Salting does make a big difference, which hashing algorithm are you using though? Remember salt will always be added to whatever is put in the field, so even if a collision is found, if he types it into that field on the form, the salt gets added and the collision no longer matches.

Personally, I hash(hash(salt1)+hash(pass)+hash(salt2)); However salt only protects when one can get the hashes from the database. If one truly can't get to the hashes then the best one can so is type random stuff into the form.

I can't speak to the math behind the question, but I'll use a phyical metaphor. Just because I know that the lock on the door knob to my house can be defeated with a bump tool or a blowtorch, I still lock my door. And I'm in an apartment building with yet another door to enter the building and I lock that one, too, although you could say that door is a waste of time because many people have keys to it and the often prop it open.

Security is a set of concentric defenses, some more interesting that others. It is a judgement call about which defenses are more work than benefit, e.g. hashing + salt + ROT13 would probably add more work than benefit.

"1-2-3-4-5? That's the stupidest combination I've ever heard of in my life! That's the kinda thing an idiot would have on his luggage!"

Ahh spaceballs...

Anyhow, yeah, if you're using 123456 as your "salt", 007, security may not be as good as it can be. Still, you're making it harder you're eliminating dictionary attacks as a means to crack it (unless they know the salt..). Sure, it could still be brute forced, but the honest truth is that nothing is unhackable. Everything you do is all about making it harder to hack, because impossible to hack is impossible to do.

The real value in a salt is not only in protecting a single record against attack, but rather making it so that if multiple users have the same password, they will appear different in their hashed form. For that to be effective, you have to use a per-record salt.

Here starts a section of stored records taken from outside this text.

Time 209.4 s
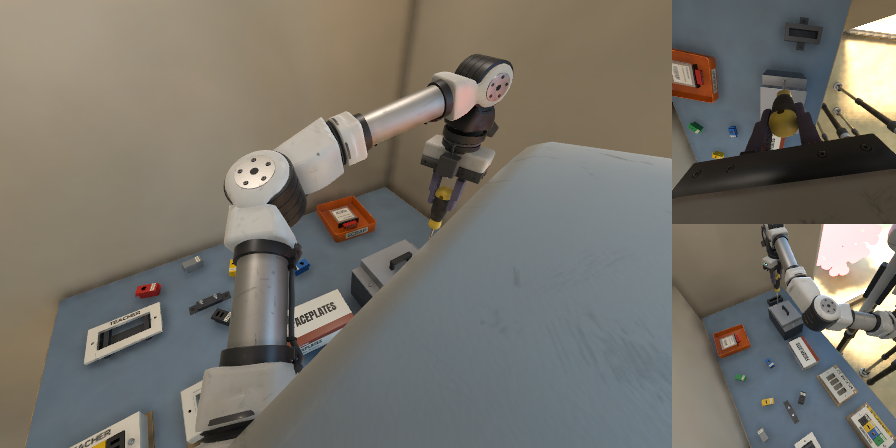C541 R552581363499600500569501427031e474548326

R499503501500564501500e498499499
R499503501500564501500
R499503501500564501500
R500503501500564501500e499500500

If your security encryption/hashing mechanism results in users with the same password having the same representation in your database, then you've provided the attacker with an easy method of cracking many accounts at once.

It makes a difference for the very reason you mention: it makes things harder for an attacker using a dictionary attack.

Have a look at You Want Salt With That? for a good explanation.

A salt is designed to be a defense against rainbow tables, but the beauty of it is, knowing that it is a salt in no way weakens it as a defensive measure. This is because it is not that a salt has some magical properties or anything -- it's because it's an extra piece of information added to the password the attacker enters, and is specific to the password he is attacking -- it's not something that can be reused for multiple accounts -- not even multiple accounts on the same server.

Sure, the attacker can just add the salt to his rainbow tables, but you've just made his rainbow tables have to be bigger by a factor of whatever data you use as the salt.

If you add two random bytes, you've make the attackers rainbow tables have to be 65536 times as large. That is not insignificant. Add four random bytes, and the factor is above 4 billion.